リニューアルしてから行けてなかった、近所にある映画館。本屋さんも映画館も徒歩圏内にある、って、なんて幸せなことなんだろう。なかなかこの街から引っ越せない理由のひとつ。

ずっと楽しみにしていた作品だった。前情報はあまり入れず、この監督だから観たいというのがすべてだった。

音楽が素晴らしかった。でも、冒頭からちょっと不穏な空気(わたしの中で)。とても素敵だと思うシーンもあった。ぐっとくる場面も。でも、最後まで観て、わたしはこの作品を好きになれなかった。
そして、じつはなんとなく感じていたこと。この監督と、合わないかもしれない。

教えてくれたのは、もう10年以上前、ネットで知り合った映画好きな男の子だった。彼はわたしに、ウェス・アンダーソンやジム・ジャームッシュ、黒沢清、瀬田なつき、等々、たくさんの監督や作品を教えてくれた。今回観た作品の監督もそのひとり。彼がすすめてくれるものは本当にどれも面白くて、毎週のように映画館に通った。
そして単純なわたしは、彼に恋をした。昔から「自分の知らないことを教えてくれる」人に弱くて、恋愛耐性がないので惚れっぽい。すぐに「彼が好きなものが好き」になっていった。
そんなつまらないわたしを彼が好きになるわけもなくあっさり失恋したけれど、彼が教えてくれた映画の楽しみ方は今もわたしのなかで生きていて、とても感謝している。

それから、「彼が好きだと言った作品」から、「わたしが好きな作品」に上書きしていった。あの頃よりもっと好きになった作品もあれば、これはそうでもないかも、っていうものもあった。もちろん、誰にすすめられたわけでもなく、好きになった作品もたくさんある。

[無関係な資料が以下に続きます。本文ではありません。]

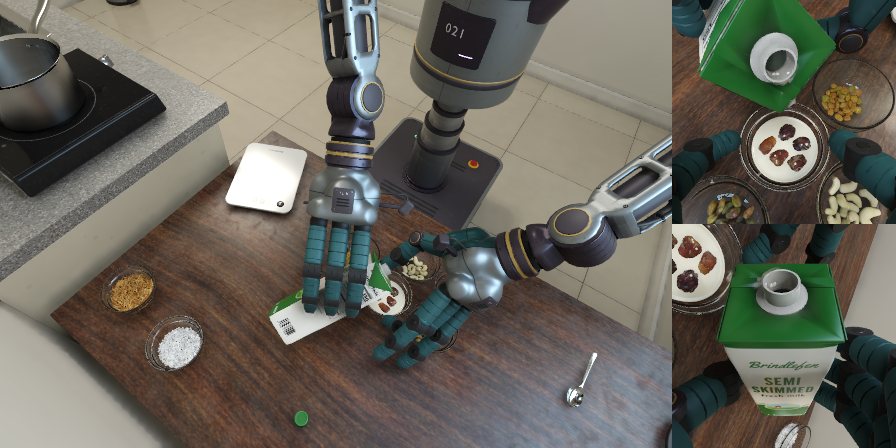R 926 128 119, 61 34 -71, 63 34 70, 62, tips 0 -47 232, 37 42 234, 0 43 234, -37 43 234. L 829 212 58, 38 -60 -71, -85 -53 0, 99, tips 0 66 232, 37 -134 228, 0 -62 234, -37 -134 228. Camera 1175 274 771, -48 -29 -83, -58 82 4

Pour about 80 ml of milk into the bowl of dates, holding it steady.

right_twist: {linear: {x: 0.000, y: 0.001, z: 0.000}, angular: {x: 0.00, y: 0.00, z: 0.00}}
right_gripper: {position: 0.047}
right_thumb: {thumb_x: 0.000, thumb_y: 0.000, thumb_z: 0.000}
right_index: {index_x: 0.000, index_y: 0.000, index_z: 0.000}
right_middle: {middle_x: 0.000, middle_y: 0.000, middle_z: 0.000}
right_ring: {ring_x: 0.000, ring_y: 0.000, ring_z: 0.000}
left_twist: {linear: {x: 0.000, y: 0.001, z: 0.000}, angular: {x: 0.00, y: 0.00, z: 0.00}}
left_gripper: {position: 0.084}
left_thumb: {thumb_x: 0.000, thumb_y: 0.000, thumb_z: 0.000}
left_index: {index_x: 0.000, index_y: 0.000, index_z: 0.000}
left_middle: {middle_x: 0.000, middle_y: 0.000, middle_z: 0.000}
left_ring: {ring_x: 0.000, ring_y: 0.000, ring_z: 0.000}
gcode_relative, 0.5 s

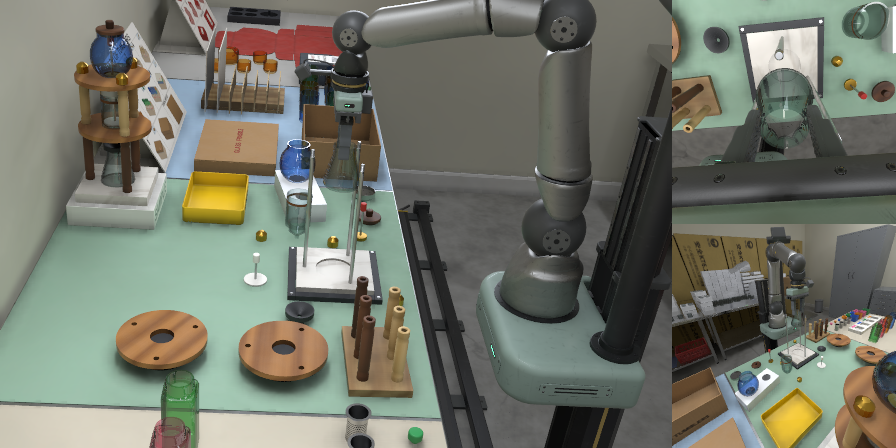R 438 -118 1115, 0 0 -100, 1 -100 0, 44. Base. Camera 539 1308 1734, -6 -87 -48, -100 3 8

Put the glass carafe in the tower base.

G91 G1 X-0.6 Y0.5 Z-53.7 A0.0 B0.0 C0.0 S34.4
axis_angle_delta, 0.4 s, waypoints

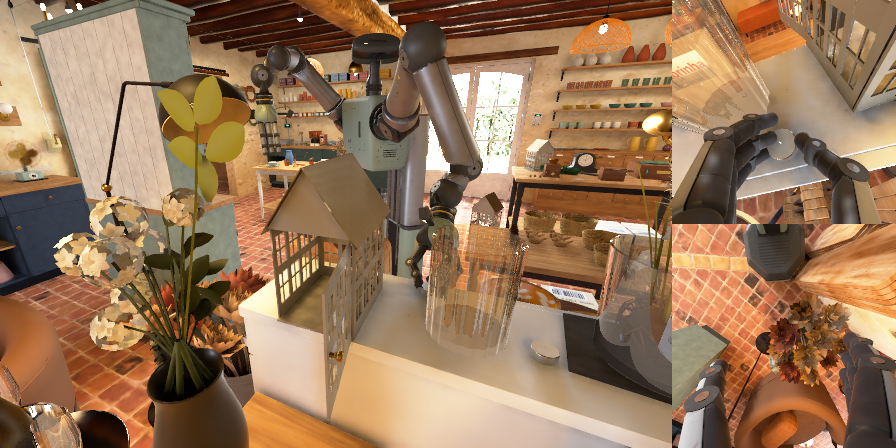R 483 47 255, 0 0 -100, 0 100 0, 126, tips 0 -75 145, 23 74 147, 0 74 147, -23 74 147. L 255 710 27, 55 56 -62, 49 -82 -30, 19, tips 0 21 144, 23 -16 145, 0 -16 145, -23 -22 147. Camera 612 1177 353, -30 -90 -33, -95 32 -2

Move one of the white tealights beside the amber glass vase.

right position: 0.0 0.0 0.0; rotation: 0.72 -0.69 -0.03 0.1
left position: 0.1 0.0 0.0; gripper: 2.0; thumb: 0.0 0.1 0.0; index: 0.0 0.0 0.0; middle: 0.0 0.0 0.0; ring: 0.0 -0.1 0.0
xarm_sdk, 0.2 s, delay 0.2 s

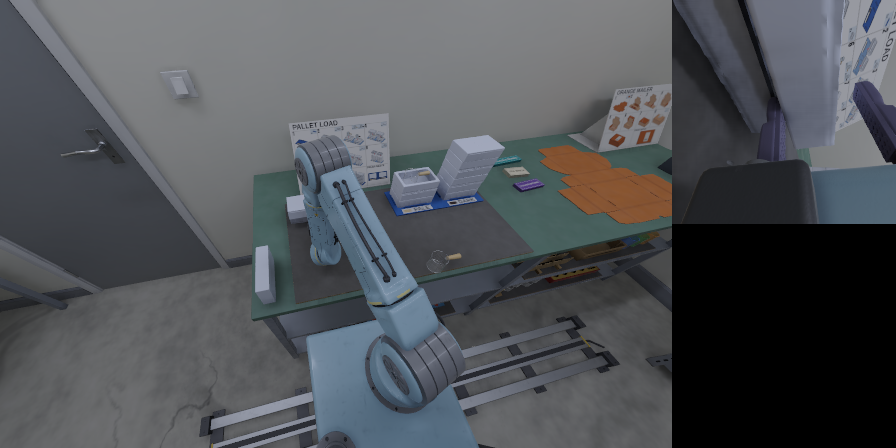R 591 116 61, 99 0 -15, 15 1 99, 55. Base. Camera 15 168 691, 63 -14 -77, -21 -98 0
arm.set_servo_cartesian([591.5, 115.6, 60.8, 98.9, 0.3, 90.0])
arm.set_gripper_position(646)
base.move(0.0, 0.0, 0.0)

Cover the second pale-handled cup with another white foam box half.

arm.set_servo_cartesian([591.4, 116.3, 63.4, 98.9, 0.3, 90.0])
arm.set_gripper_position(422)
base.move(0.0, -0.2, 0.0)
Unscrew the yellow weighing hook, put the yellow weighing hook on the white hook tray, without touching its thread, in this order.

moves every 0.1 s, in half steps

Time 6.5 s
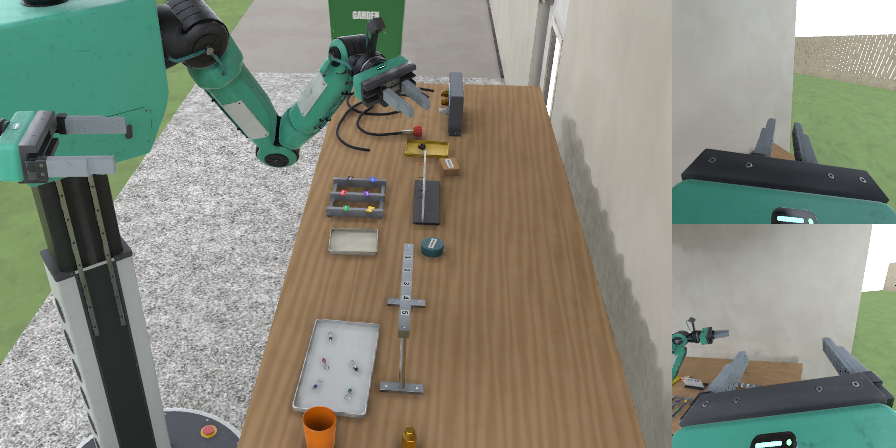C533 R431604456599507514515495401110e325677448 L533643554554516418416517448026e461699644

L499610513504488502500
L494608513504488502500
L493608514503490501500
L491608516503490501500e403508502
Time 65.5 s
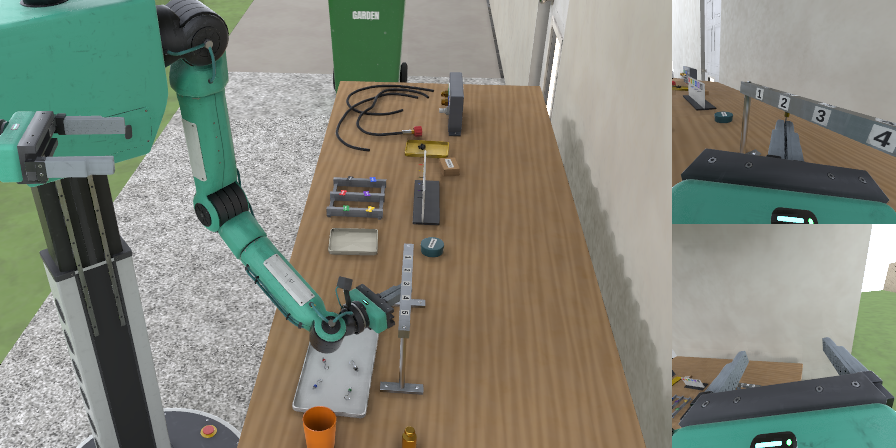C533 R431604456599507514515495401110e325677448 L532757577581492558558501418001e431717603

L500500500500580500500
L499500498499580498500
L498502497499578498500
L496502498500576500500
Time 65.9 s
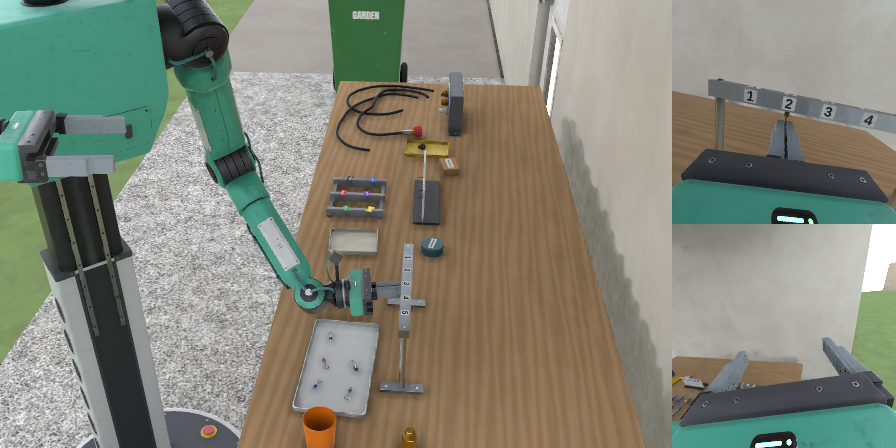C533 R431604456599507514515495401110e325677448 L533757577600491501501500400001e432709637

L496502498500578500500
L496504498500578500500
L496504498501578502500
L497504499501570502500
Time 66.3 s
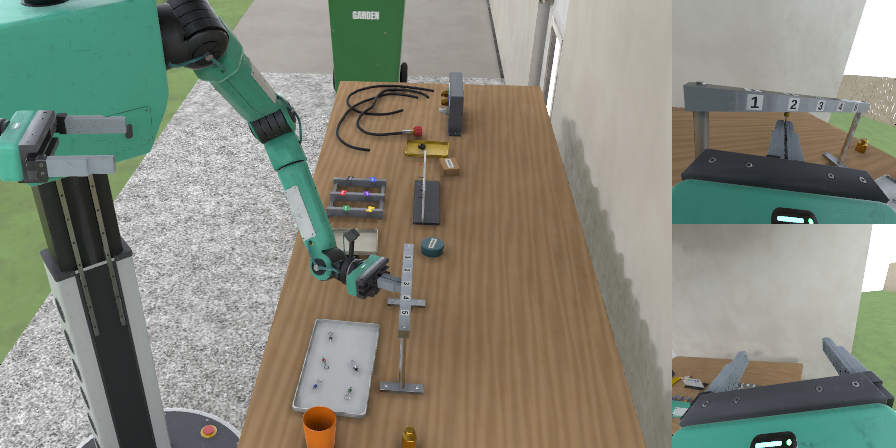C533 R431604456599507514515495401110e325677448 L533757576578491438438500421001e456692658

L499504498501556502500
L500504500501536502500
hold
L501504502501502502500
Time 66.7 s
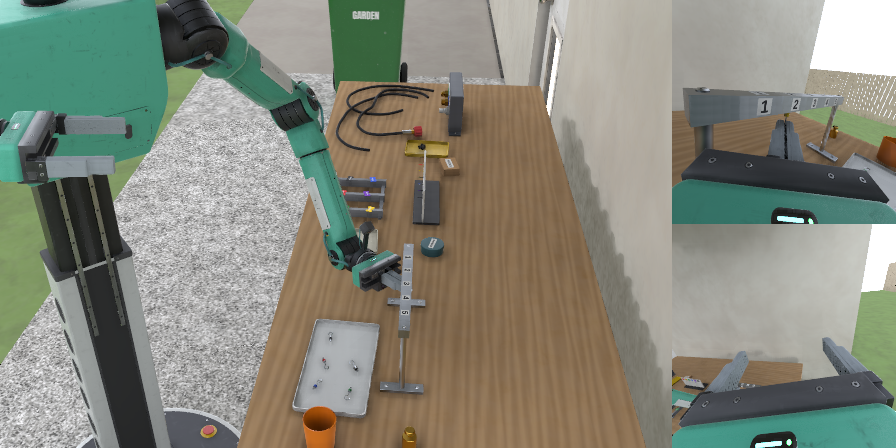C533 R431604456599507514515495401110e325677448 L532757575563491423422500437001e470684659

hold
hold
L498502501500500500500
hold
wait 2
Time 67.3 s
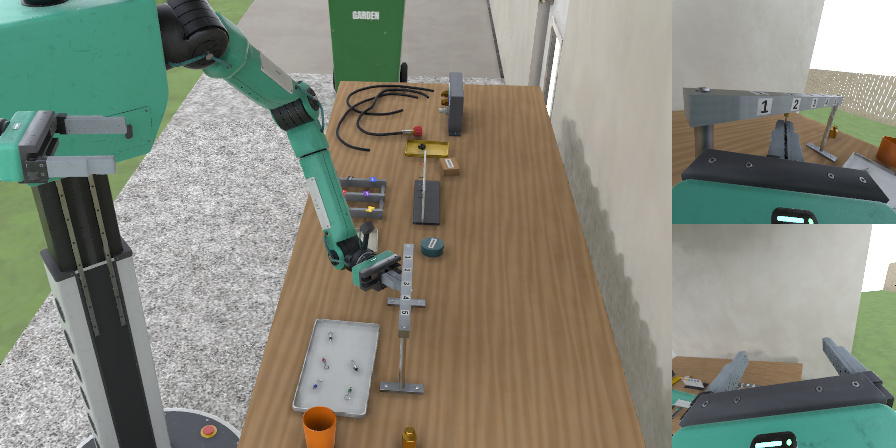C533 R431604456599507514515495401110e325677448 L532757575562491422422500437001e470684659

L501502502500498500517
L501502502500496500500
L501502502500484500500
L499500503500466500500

その分、好きじゃない、苦手かも、と思う作品も。

映画館を出て、今観た作品についてひとりで考えを巡らせた。あの監督っぽいといえばそうだな、でもそういうところがじつはわたしは好きじゃないんだ。
そういえば彼のことを思い出したのも久しぶりだった。あの頃、彼が好きだと言ったものに、わたしは一度も否定的なことを言わなかったと思う。

この作品を観て、彼はなんと言うだろうか。彼がなんと言おうとわたしの感想は変わらないけれど。

今はただ、そういう自分でいられることを、誇らしく思う。